Padmasambhava war einerseits derjenige, der den Dharma als erster nach Tibet gebracht hat und insofern Übermittler ist; andererseits und vor allem ist er Guru Rinpoche - meinem bescheidenen Verständnis "jemand", der weit über das Konzept einer Person hinausgeht. Er wird von der Tibetern auch der "zweite Buddha" genannt. Das ist aber wirklich keine Frage von Ländergrenzen, das ist einfach Tantra. Ähnliches hat es davor in Indien und danach in Tibet gegeben, wenn auch nicht in diesem Ausmaß. Marpa widerum wird von den Tibetern "Marpa der Übersetzer" genannt.
pali:
Naja, das Vajrayana entstand in einem gewissen Entwicklungskontext, genauso wie das Zen auch in einem gewissen zeitlichen und geschichtlichen Kontext erst lange nach dem Buddha enstanden ist und seine "höchste Ausformulierung" (aus meiner schwärmerischen und "unterscheidlerischen" Sicht wahrgenommen) erst zwischen 1228 und 1253 durch Meister Dogen getan wurde.
Berzin mag ich mir da nicht antun, da mich die Sache so tief wieder nun auch nicht interessiert. Ich wollte eh nur wissen, WANN und WO besagter Text entstanden ist.

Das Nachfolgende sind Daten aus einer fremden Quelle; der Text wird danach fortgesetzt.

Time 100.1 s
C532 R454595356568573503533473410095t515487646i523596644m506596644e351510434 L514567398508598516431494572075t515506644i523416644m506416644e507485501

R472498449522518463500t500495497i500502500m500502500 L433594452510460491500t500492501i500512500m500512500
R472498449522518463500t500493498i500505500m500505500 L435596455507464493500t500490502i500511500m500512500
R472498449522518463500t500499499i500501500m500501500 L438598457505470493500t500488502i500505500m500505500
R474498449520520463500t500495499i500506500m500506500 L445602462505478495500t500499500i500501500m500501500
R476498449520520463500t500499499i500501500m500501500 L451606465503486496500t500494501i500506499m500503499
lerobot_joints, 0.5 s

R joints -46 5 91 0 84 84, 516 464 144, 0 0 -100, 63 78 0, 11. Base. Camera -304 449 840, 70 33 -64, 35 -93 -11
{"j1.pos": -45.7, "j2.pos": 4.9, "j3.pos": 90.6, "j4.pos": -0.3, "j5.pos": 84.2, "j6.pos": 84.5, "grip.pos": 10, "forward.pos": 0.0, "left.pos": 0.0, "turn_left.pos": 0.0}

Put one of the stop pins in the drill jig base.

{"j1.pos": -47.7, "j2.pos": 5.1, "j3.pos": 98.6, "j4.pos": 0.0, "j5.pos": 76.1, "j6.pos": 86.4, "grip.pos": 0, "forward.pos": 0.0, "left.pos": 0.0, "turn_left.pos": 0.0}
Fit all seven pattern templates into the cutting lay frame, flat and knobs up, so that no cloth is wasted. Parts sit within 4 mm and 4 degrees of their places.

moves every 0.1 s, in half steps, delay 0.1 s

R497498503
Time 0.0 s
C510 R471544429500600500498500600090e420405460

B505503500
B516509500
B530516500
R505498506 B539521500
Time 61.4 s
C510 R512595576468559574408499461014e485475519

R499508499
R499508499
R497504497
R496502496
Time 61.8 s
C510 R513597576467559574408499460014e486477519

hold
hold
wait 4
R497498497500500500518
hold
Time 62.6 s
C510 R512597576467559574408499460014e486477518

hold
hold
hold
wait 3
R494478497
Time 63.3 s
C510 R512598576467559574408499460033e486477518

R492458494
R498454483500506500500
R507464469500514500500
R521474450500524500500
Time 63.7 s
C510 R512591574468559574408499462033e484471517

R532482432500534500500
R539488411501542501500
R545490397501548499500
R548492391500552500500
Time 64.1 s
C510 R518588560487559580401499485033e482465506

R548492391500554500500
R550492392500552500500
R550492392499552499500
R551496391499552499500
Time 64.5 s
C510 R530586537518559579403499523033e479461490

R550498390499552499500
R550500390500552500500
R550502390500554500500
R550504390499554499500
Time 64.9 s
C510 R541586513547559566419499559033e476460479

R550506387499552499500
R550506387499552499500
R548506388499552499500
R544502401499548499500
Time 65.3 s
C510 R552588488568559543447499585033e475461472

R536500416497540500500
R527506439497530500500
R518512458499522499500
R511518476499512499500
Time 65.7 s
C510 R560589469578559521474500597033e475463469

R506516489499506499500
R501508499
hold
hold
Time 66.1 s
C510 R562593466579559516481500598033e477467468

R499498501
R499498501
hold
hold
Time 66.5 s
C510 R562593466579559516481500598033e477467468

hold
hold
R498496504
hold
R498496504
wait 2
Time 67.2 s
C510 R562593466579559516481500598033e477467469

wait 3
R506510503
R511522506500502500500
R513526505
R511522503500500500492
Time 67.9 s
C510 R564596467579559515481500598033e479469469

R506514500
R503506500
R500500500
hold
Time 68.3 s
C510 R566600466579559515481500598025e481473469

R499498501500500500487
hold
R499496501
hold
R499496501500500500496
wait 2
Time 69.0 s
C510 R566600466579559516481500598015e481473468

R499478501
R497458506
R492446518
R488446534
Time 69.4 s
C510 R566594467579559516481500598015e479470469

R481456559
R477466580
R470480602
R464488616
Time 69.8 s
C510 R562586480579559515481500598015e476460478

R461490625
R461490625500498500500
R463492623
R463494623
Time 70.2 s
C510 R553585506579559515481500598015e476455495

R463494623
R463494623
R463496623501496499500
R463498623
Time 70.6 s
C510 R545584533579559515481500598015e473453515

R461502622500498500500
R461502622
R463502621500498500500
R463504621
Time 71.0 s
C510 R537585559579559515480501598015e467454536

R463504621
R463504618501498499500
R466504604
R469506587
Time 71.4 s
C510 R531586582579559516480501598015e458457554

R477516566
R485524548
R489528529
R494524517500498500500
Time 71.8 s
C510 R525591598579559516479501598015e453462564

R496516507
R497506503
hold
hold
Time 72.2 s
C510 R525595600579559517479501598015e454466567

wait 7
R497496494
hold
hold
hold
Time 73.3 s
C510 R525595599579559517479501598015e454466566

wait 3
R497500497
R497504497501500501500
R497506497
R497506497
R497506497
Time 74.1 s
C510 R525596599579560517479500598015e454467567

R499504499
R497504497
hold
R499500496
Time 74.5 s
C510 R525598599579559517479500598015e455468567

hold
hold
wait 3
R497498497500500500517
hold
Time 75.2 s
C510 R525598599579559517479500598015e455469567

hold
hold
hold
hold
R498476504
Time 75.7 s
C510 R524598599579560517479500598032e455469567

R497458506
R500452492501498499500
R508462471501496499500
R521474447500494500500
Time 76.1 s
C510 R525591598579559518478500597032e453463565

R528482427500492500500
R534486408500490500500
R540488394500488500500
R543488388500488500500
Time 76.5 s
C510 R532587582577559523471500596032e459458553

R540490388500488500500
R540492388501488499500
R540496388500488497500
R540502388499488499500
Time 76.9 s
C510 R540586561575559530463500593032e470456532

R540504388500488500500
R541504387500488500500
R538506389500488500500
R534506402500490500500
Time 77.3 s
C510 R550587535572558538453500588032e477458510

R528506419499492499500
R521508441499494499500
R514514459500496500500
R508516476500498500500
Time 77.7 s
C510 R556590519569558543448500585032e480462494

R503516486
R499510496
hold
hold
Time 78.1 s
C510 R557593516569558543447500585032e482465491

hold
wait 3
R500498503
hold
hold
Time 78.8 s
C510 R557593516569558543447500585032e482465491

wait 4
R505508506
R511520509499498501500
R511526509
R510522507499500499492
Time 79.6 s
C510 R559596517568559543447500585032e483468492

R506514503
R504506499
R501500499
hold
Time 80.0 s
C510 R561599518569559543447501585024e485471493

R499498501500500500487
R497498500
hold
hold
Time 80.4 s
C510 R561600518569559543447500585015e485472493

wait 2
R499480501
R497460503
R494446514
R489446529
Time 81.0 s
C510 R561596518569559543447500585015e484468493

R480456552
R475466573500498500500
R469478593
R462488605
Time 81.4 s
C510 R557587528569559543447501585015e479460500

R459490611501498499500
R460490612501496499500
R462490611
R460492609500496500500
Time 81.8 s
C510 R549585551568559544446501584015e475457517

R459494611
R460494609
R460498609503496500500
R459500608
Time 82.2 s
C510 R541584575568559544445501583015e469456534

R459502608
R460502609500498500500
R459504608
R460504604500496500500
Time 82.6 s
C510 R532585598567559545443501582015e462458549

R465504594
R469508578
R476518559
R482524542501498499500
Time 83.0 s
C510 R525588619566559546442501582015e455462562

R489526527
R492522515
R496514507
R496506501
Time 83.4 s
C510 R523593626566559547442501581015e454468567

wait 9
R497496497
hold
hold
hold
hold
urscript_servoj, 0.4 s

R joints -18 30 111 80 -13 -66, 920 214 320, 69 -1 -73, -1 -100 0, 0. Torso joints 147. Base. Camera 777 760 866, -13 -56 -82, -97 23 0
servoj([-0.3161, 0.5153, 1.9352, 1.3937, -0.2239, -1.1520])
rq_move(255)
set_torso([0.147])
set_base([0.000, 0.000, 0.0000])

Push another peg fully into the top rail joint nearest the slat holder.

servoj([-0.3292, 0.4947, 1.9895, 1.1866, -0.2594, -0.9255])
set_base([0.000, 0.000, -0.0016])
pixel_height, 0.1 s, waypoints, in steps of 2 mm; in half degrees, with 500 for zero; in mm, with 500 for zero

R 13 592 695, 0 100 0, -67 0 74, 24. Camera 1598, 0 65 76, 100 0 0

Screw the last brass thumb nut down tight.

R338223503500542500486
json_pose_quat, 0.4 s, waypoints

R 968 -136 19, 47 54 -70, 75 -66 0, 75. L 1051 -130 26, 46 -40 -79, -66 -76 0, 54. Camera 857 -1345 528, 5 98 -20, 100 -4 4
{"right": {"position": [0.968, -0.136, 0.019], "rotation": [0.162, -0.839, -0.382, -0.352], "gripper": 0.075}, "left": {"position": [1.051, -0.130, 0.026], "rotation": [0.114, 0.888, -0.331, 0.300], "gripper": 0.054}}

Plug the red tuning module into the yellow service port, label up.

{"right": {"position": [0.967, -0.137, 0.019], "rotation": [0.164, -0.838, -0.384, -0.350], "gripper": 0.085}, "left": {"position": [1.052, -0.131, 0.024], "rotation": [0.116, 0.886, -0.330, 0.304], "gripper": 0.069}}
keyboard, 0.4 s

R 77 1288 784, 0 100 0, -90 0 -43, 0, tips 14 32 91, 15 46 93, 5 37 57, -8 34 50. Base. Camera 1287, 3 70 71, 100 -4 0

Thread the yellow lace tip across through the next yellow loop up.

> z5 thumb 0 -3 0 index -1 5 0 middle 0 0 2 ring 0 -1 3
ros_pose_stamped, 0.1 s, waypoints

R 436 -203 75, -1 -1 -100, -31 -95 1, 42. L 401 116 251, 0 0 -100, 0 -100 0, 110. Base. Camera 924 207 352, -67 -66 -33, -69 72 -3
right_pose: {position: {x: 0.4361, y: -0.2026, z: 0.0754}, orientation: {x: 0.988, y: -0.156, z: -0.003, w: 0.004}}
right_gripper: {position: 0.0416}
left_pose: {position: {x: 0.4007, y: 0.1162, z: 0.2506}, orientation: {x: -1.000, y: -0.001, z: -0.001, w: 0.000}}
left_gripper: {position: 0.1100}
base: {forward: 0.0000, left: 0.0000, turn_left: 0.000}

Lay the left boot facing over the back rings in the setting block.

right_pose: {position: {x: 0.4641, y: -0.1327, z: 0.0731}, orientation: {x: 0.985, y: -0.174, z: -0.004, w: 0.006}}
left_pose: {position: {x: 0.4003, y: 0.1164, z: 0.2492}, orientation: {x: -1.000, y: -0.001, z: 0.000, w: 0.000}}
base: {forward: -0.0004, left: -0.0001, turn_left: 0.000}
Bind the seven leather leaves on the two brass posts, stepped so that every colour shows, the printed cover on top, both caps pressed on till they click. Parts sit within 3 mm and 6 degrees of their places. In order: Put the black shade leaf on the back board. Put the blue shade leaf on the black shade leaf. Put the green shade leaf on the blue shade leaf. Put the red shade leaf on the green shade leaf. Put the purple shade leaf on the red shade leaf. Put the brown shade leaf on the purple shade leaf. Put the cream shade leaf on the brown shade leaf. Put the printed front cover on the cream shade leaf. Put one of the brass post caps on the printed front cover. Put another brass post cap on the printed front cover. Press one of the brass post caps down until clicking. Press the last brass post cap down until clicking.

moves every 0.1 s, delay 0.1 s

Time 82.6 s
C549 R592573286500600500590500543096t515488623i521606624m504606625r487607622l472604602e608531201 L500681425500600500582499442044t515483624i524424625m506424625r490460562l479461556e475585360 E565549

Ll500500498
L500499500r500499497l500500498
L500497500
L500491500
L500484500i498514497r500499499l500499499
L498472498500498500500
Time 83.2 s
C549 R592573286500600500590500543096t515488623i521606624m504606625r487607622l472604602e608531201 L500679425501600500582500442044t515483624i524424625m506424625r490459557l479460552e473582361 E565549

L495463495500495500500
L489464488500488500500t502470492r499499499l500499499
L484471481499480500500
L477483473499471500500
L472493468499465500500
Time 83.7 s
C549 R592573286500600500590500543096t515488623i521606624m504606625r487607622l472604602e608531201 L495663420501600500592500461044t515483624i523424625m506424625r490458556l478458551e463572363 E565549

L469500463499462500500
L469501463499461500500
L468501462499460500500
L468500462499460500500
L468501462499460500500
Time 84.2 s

Naja, was diese Entstehungssachen angeht, wirst du wohl Berzin lesen müssen, wenn du die Sichtweise der (indo-)tibetischen Tradition und ihre Stellung im Vergleich zu den Ansichten des Theravada und der westlichen Forschung wirklich verstehen willst. Aber das musst du ja auch nicht. Wenn du dein Zen machst anstatt etwas zu lesen, was dir in der Praxis nichts bringt, ist wahrscheinlich allen am meisten gedient.